The new charges against Abdullaev are largely identical with the previous charges and contradict the prohibition against being charged with the same crime twice ne bis in idem, which the court in this case has to date ignored. Abdullaev has given the following account of the charges of the Uzbekistan prosecution.
“The government charges me with having been a “shadow leader” of a number of large corporations since 2001. This claim is absurd. In 2001, I was only 18 years old and had just graduated from secondary school. From 2002 to 2009, I worked at various companies in the tourism business, none of which had any connection whatsoever to the large public corporations for which I allegedly was, according to the Uzbek criminal investigation, a “shadow director”. Since 2009, I have worked for a company that I founded in Tashkent, OOO “Vera Future Group”, which has no connection whatsoever to the corporations I have been charged by the government with having stolen from,” he said.
Signal for the future
Ukraine became a member of the Council of Europe in 1995. In 1997, it ratified the European Convention on Human Rights. Nevertheless, until 2013, asylum seekers from Uzbekistan were regularly extradited from the Ukraine on the basis of the 1993 Minsk Convention. This was done although the practice represents a major breach of the European Human Rights Charter. The European Court of Human Rights and the UN Committee against Torture (UNCAT) agree that the extradition of individuals to Uzbekistan constitutes a breach of the European Human Rights Charter and the United Nations Convention against Torture. Uzbekistan continues to regularly violate the right to legal due process and of a defendant’s right to a fair and impartial trial as well as violating the international prohibition of torture. On the contrary, torture in Uzbek prisons is systematic and people who have fallen into political disfavor are sentenced on dubious grounds in secret trials to prolonged imprisonment without having the right to see the charges or the evidence against them and without recourse to legal counsel or defense. Given this fact, it is thoroughly alarming that Russia and Kazakhstan – and in the past, the Ukraine – have always deported asylum seekers from Uzbekistan back to that country. The court’s decision in the case of Akbar Abdullaev will show whether Ukraine opts for remaining in the shadow of its past or whether it decides for a new future for the country.

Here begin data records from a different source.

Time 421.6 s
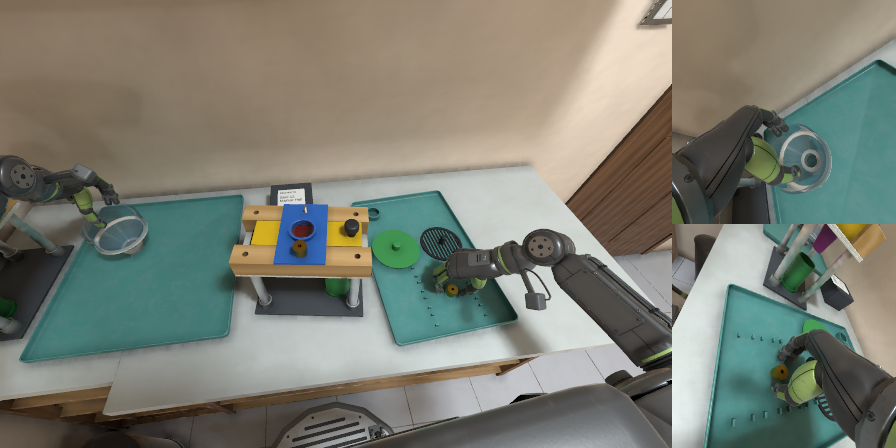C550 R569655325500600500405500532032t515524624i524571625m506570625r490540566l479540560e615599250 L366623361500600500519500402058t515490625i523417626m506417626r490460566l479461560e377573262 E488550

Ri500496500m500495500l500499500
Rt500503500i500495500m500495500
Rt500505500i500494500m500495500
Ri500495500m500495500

Abdullaev himself hopes for a future in the Ukraine and wants, as declares in conclusion, to be able to stay in Ukraine for the future.
“I have reason to believe that if I am extradited, I will be subjected to torture and to cruel, inhuman and degrading behavior by law enforcement authorities. I’m a businessman and I wish to develop my business further. The Ukraine is a European country that holds to fundamental universal human values such as freedom and individual safety. Since I was in great danger in the Republic of Uzbekistan, I would like to stay and live in Ukraine,” he said.
Given the fact that Akbar Abdullaev will likely face torture should he be sent back to Uzbekistan, we hope that the Ukraine will adhere to its moral and legal obligations to the European Convention on Human Rights, the relevant conditions of which are prerequisites for the Association Agreement with the EU. Disregard for the European Court of Human Rights would severely tarnish the international image of Ukraine and have enormous negative consequences. If Ukraine is to fulfill its obligations under the European Convention on Human Rights, then it is clear that they should under no circumstances extradite Abdullaev to Uzbekistan but rather must immediately release him from prison. In fact, they should grant him asylum and thus send a strong signal that the Ukraine is oriented toward the future rather than captive to its shadowy past.